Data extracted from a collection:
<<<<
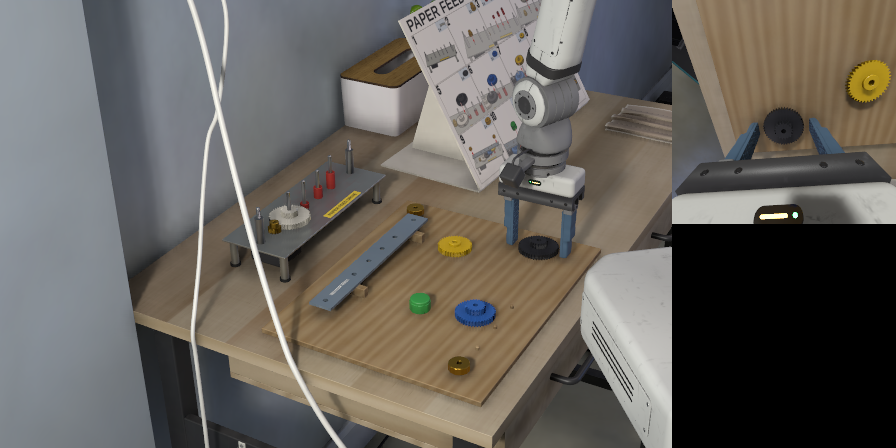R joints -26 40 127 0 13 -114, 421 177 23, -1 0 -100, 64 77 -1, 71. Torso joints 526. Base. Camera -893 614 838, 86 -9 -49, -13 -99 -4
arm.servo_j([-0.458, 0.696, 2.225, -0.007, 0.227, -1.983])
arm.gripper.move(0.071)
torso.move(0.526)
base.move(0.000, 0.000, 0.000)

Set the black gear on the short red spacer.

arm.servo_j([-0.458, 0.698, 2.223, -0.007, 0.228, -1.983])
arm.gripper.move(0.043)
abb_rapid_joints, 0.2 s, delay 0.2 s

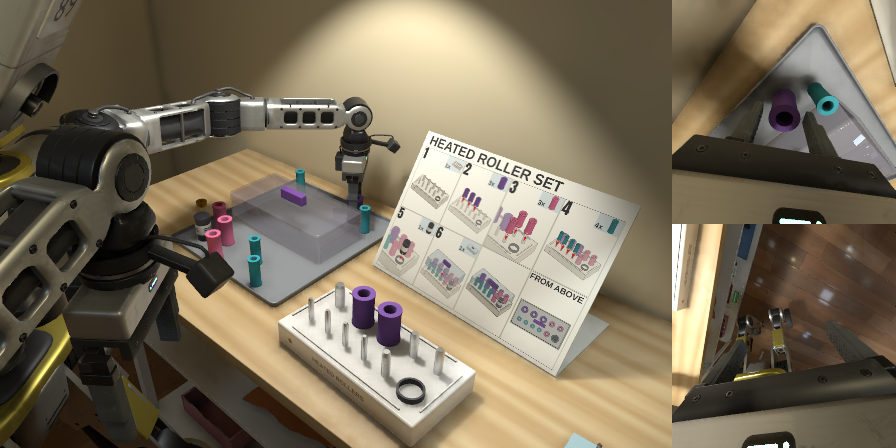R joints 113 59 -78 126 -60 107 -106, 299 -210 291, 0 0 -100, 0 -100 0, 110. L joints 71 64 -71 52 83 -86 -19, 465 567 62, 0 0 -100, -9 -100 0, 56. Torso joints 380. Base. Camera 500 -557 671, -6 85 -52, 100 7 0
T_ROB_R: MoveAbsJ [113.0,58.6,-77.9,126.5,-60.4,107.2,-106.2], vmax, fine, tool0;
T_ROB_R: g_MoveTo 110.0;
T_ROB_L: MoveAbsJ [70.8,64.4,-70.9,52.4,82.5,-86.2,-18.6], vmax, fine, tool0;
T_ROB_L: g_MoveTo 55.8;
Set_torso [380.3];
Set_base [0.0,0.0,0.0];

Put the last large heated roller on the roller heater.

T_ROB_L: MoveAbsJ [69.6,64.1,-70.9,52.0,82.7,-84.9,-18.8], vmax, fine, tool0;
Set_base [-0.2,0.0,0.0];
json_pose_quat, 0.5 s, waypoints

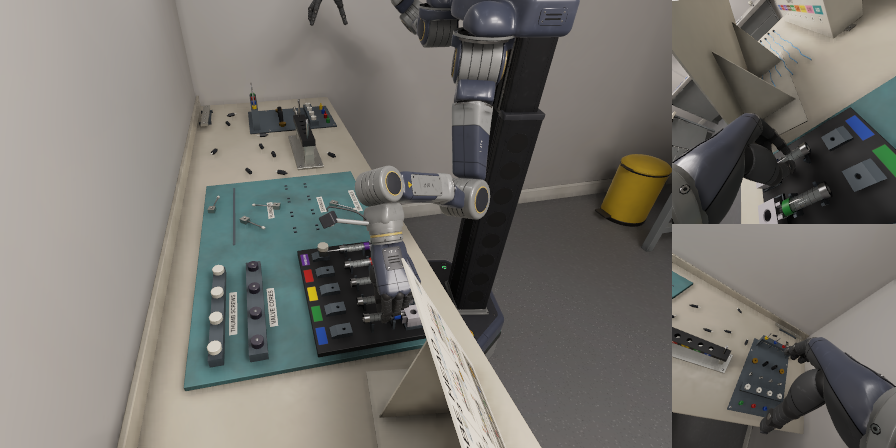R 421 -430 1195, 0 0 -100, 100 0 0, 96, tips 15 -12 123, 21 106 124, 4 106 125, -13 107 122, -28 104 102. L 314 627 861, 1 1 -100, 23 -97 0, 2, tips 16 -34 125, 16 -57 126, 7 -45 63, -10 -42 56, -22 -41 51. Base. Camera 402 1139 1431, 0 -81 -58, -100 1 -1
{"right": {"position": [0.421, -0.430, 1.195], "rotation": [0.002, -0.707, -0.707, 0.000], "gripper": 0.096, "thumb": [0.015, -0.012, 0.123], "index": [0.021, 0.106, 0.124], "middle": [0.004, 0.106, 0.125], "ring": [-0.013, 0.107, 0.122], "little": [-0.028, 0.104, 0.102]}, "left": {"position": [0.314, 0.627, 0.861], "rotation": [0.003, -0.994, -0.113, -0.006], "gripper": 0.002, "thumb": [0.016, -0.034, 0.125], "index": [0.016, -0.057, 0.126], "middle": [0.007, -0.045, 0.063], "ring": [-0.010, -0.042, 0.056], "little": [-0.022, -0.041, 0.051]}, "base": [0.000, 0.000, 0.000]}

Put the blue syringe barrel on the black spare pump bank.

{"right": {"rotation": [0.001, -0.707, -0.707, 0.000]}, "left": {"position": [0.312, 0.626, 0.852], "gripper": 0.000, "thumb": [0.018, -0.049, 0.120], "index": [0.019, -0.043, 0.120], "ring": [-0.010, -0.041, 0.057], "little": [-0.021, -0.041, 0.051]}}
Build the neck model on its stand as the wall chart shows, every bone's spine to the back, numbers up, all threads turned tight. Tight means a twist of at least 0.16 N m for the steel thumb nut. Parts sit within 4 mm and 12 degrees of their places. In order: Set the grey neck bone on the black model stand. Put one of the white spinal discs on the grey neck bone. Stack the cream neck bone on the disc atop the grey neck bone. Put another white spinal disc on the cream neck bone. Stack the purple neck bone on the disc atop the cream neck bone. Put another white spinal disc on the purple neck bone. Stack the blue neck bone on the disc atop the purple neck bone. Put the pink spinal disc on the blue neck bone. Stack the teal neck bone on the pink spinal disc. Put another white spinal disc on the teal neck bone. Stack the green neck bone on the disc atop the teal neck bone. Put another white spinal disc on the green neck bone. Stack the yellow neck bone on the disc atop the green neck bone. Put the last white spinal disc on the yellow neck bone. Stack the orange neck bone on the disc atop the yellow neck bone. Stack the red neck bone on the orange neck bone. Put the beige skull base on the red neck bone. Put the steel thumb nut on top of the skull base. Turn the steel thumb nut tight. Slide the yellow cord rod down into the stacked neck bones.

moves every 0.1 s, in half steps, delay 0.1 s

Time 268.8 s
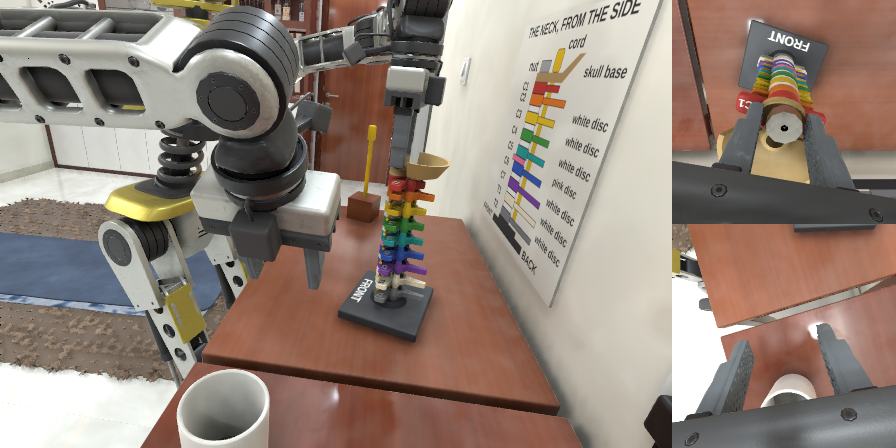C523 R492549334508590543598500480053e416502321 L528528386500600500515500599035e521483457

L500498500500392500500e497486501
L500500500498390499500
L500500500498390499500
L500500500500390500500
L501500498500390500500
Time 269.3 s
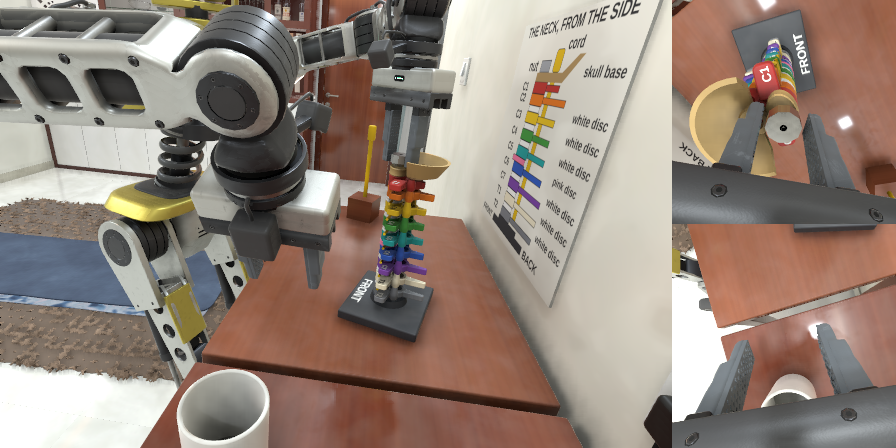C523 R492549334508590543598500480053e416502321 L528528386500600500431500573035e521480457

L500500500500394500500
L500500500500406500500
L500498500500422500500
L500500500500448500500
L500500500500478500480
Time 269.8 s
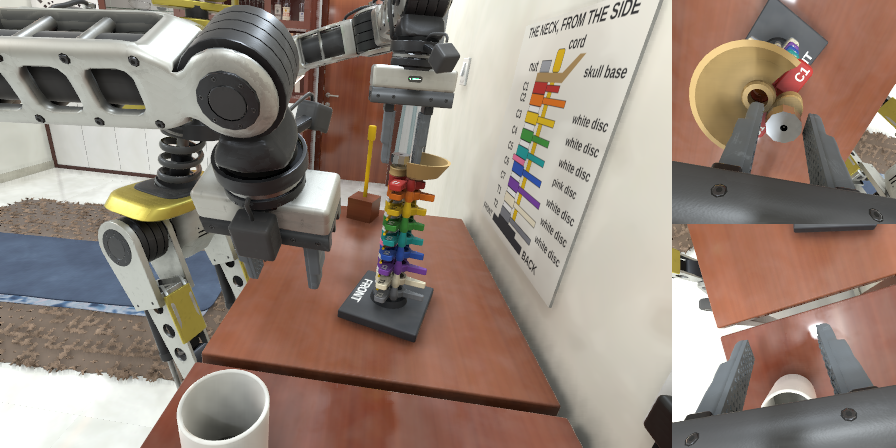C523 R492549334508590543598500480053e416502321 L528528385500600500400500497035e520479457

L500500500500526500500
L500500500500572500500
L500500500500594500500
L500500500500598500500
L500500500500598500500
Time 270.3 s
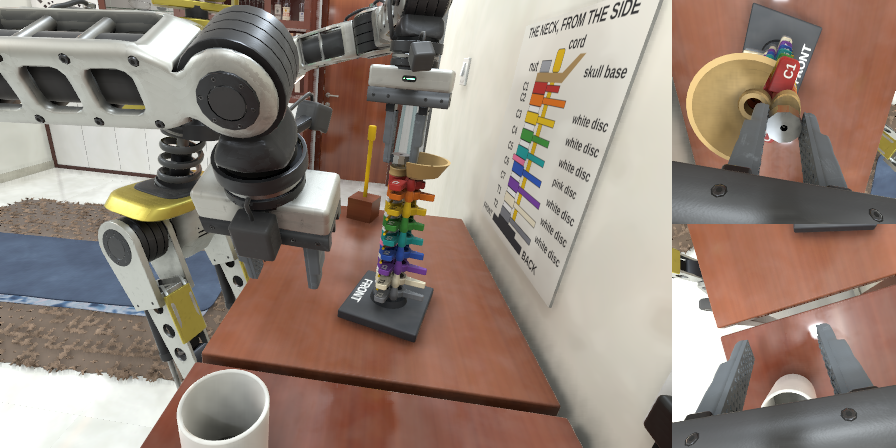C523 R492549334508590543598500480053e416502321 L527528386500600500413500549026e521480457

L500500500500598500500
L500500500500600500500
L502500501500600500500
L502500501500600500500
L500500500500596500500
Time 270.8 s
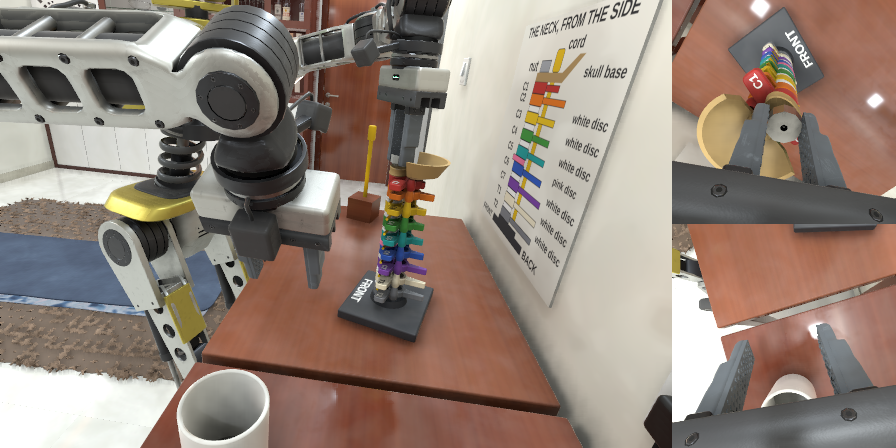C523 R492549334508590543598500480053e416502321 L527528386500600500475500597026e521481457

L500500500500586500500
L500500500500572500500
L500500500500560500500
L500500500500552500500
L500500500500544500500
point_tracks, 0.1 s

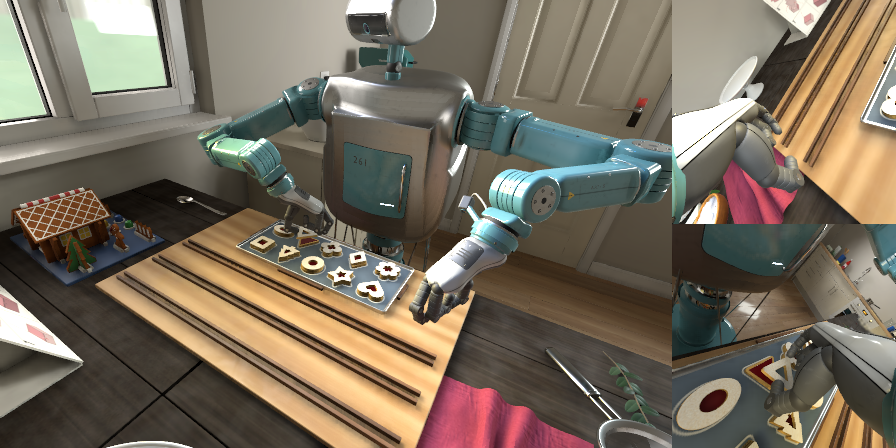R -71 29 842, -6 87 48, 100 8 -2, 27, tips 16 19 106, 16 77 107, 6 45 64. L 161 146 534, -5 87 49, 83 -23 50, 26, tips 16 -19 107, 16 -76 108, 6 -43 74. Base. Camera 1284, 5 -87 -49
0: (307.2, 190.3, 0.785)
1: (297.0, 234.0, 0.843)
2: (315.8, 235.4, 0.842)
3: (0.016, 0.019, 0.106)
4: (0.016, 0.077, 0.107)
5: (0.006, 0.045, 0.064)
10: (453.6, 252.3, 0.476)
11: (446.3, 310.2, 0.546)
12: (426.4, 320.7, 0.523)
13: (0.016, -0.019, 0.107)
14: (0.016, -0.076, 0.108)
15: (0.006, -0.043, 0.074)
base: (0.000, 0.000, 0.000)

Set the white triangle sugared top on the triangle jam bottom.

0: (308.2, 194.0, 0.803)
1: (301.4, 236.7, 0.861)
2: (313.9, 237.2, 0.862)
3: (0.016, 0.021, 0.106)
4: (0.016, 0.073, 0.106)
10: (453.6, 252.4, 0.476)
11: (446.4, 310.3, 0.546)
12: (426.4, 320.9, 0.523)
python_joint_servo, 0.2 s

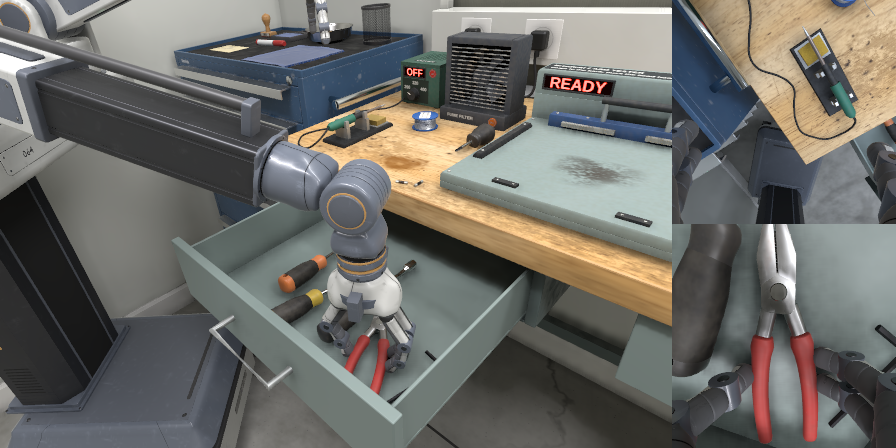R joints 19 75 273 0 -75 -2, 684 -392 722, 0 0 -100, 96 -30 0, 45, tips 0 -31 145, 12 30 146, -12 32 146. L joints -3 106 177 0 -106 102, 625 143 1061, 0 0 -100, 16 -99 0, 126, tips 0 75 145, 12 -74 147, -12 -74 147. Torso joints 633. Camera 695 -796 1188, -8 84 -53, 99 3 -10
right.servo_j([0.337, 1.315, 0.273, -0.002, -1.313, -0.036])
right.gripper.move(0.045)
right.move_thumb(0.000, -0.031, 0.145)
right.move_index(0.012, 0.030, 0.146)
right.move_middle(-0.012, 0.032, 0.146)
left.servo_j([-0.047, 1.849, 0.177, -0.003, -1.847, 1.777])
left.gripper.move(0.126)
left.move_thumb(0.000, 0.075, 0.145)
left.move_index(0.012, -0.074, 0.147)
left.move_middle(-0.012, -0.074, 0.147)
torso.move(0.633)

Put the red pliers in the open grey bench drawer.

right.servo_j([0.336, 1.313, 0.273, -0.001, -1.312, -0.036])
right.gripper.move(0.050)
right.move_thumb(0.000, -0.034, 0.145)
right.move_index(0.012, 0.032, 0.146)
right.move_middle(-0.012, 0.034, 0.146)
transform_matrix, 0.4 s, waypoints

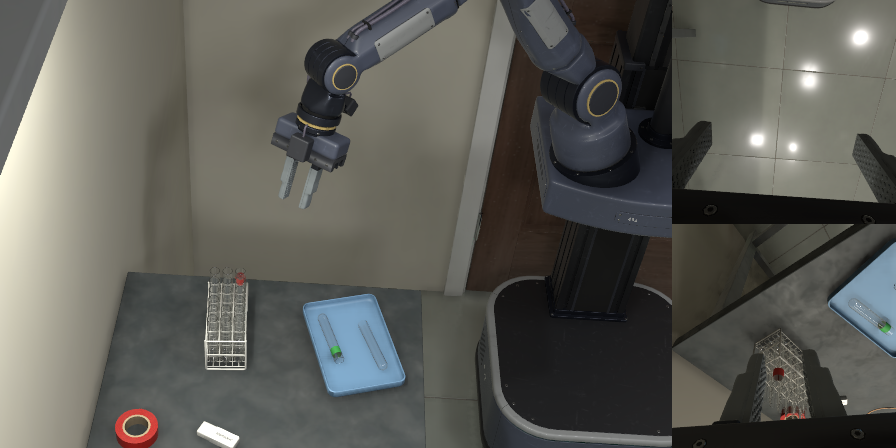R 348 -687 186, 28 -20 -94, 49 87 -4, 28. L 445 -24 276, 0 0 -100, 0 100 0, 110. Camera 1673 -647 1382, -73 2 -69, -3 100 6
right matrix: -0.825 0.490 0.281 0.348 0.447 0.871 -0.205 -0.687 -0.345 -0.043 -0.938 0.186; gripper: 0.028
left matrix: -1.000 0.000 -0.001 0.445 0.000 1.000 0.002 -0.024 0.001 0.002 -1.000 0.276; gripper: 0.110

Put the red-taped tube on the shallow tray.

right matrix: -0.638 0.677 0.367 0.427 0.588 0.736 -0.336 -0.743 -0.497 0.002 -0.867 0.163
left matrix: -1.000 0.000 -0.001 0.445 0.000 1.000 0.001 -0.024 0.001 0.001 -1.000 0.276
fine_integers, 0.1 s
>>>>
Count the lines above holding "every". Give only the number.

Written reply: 2